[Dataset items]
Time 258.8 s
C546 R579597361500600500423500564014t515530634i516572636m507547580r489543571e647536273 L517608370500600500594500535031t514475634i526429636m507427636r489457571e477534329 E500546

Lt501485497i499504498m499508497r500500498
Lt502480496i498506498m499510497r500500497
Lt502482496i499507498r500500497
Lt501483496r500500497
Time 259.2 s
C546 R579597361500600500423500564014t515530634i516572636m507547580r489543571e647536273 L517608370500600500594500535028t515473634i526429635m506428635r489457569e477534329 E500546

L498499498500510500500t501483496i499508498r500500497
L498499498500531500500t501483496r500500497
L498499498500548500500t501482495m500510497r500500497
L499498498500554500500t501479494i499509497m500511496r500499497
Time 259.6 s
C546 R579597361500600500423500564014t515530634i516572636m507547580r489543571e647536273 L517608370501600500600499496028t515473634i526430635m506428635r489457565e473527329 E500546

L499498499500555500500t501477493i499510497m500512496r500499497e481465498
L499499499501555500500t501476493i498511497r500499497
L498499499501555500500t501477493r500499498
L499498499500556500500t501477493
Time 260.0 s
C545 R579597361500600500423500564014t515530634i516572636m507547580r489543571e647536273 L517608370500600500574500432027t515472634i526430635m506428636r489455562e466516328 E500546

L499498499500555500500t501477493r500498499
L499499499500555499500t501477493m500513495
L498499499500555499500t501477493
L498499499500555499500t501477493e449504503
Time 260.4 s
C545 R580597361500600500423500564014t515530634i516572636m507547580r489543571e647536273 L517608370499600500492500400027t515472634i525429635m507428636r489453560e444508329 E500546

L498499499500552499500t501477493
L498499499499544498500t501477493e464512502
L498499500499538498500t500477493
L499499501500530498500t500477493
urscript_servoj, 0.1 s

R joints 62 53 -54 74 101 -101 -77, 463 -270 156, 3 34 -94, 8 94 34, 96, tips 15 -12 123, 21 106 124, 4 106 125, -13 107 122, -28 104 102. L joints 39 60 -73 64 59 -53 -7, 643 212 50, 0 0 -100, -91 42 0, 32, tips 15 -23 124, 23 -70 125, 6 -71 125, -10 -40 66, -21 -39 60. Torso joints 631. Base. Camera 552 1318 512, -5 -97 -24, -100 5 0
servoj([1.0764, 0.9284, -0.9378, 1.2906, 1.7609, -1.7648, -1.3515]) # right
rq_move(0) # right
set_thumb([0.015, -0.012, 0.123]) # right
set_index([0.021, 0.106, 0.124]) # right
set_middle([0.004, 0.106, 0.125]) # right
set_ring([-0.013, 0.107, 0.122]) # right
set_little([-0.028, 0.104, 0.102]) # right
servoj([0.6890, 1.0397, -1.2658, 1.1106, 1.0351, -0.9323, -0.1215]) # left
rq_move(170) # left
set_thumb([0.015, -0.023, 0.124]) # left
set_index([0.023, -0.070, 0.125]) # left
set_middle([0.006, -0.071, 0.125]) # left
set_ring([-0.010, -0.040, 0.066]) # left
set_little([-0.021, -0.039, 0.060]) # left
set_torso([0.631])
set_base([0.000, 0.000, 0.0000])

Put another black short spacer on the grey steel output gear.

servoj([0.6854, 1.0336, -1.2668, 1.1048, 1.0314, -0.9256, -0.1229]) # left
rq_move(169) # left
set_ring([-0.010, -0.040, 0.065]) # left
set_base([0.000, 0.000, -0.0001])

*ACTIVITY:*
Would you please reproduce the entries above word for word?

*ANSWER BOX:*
Time 258.8 s
C546 R579597361500600500423500564014t515530634i516572636m507547580r489543571e647536273 L517608370500600500594500535031t514475634i526429636m507427636r489457571e477534329 E500546

Lt501485497i499504498m499508497r500500498
Lt502480496i498506498m499510497r500500497
Lt502482496i499507498r500500497
Lt501483496r500500497
Time 259.2 s
C546 R579597361500600500423500564014t515530634i516572636m507547580r489543571e647536273 L517608370500600500594500535028t515473634i526429635m506428635r489457569e477534329 E500546

L498499498500510500500t501483496i499508498r500500497
L498499498500531500500t501483496r500500497
L498499498500548500500t501482495m500510497r500500497
L499498498500554500500t501479494i499509497m500511496r500499497
Time 259.6 s
C546 R579597361500600500423500564014t515530634i516572636m507547580r489543571e647536273 L517608370501600500600499496028t515473634i526430635m506428635r489457565e473527329 E500546

L499498499500555500500t501477493i499510497m500512496r500499497e481465498
L499499499501555500500t501476493i498511497r500499497
L498499499501555500500t501477493r500499498
L499498499500556500500t501477493
Time 260.0 s
C545 R579597361500600500423500564014t515530634i516572636m507547580r489543571e647536273 L517608370500600500574500432027t515472634i526430635m506428636r489455562e466516328 E500546

L499498499500555500500t501477493r500498499
L499499499500555499500t501477493m500513495
L498499499500555499500t501477493
L498499499500555499500t501477493e449504503
Time 260.4 s
C545 R580597361500600500423500564014t515530634i516572636m507547580r489543571e647536273 L517608370499600500492500400027t515472634i525429635m507428636r489453560e444508329 E500546

L498499499500552499500t501477493
L498499499499544498500t501477493e464512502
L498499500499538498500t500477493
L499499501500530498500t500477493
urscript_servoj, 0.1 s

R joints 62 53 -54 74 101 -101 -77, 463 -270 156, 3 34 -94, 8 94 34, 96, tips 15 -12 123, 21 106 124, 4 106 125, -13 107 122, -28 104 102. L joints 39 60 -73 64 59 -53 -7, 643 212 50, 0 0 -100, -91 42 0, 32, tips 15 -23 124, 23 -70 125, 6 -71 125, -10 -40 66, -21 -39 60. Torso joints 631. Base. Camera 552 1318 512, -5 -97 -24, -100 5 0
servoj([1.0764, 0.9284, -0.9378, 1.2906, 1.7609, -1.7648, -1.3515]) # right
rq_move(0) # right
set_thumb([0.015, -0.012, 0.123]) # right
set_index([0.021, 0.106, 0.124]) # right
set_middle([0.004, 0.106, 0.125]) # right
set_ring([-0.013, 0.107, 0.122]) # right
set_little([-0.028, 0.104, 0.102]) # right
servoj([0.6890, 1.0397, -1.2658, 1.1106, 1.0351, -0.9323, -0.1215]) # left
rq_move(170) # left
set_thumb([0.015, -0.023, 0.124]) # left
set_index([0.023, -0.070, 0.125]) # left
set_middle([0.006, -0.071, 0.125]) # left
set_ring([-0.010, -0.040, 0.066]) # left
set_little([-0.021, -0.039, 0.060]) # left
set_torso([0.631])
set_base([0.000, 0.000, 0.0000])

Put another black short spacer on the grey steel output gear.

servoj([0.6854, 1.0336, -1.2668, 1.1048, 1.0314, -0.9256, -0.1229]) # left
rq_move(169) # left
set_ring([-0.010, -0.040, 0.065]) # left
set_base([0.000, 0.000, -0.0001])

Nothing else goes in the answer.